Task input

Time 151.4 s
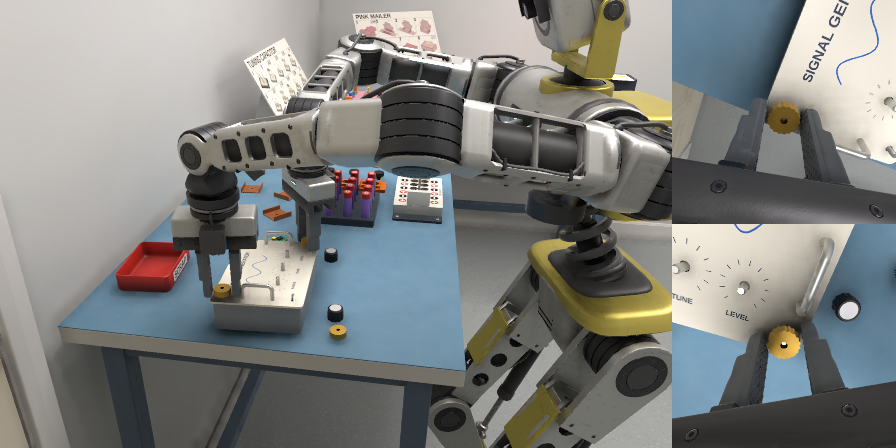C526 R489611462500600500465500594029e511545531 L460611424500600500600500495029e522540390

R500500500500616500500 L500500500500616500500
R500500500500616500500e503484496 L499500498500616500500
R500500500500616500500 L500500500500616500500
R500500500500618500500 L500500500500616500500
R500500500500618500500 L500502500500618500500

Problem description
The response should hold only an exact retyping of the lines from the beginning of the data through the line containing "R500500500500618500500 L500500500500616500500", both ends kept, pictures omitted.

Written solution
Time 151.4 s
C526 R489611462500600500465500594029e511545531 L460611424500600500600500495029e522540390

R500500500500616500500 L500500500500616500500
R500500500500616500500e503484496 L499500498500616500500
R500500500500616500500 L500500500500616500500
R500500500500618500500 L500500500500616500500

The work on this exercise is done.